Once in awhile, when I come back to my computer, I get "shocked" by the aluminum body of my MacBook Pro (just for the record, this has happened to me too since the Titanium and the previous [same design] Powerbook) .... and it'll freeze the OS.
Nothing moves, and I have to hard restart.
Does this happen to anyone else? It seems like it happens when the static discharges on the trackpad.
What is up with this???

When using my PowerBook G4, I sometimes feel the zap of static electricity when I first touch it...and if my finger was close enough to the trackpad, the zap 'stuns' the trackpad for several seconds. It's difficult to move the cursor very far. After several seconds the responsiveness returns and everything is normal. This is with the factory power supply and either the two prong adapter or cable with grounded plug.
Also my Mac Pro (and my previous machine, a PowerMac G5) seems susceptible to static.

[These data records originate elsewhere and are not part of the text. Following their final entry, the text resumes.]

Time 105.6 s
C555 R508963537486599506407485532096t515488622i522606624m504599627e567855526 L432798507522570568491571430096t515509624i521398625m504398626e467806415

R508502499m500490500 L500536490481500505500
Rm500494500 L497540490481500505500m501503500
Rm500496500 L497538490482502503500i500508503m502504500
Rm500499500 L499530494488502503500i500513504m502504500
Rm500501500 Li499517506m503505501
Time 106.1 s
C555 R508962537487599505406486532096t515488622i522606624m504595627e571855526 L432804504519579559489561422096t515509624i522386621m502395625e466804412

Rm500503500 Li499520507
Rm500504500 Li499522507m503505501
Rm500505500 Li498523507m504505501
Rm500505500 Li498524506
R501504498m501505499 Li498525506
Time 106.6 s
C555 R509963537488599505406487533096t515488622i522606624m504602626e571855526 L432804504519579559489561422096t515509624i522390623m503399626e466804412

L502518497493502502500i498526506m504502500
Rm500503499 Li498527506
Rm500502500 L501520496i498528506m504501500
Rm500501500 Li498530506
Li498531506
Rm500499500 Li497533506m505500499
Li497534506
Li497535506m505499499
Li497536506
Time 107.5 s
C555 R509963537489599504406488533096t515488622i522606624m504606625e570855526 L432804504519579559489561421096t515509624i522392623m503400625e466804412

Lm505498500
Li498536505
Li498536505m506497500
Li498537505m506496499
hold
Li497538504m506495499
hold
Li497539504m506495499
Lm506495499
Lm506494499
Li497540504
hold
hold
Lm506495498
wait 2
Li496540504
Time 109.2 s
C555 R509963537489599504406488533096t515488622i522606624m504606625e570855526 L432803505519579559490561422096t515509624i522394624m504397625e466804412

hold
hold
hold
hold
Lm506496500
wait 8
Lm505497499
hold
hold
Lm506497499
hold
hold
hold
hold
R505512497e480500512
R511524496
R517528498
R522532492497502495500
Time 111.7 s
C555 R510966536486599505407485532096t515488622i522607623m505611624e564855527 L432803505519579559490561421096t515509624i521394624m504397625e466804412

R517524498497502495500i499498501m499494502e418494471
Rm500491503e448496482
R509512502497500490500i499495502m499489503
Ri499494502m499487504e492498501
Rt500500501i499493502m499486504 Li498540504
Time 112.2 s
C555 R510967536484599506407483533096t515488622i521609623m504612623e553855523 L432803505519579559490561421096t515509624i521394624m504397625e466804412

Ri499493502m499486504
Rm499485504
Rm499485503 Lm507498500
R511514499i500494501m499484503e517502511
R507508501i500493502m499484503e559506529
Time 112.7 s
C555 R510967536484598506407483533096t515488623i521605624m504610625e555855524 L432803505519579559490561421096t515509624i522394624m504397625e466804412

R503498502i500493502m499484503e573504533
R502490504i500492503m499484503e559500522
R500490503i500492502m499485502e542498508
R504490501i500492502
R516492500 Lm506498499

Apparently my desk chair builds up a charge when I'm sitting at the computer for long periods and if I put the computer to sleep and then get out of the chair, the computer wakes back up. My G5 did the exact same thing. The other morning it was particularly cold and I draped a shirt over the back of my chair and the static from that woke the computer. As I walked into the room I could feel the shirt crackling and raising the hair on my arm.
The Mac Pro has a grounded plug, but the machine is sitting on a carpeted floor under my desk... I've been wondering if I should find a mat or something to put it on.
Crazy, huh?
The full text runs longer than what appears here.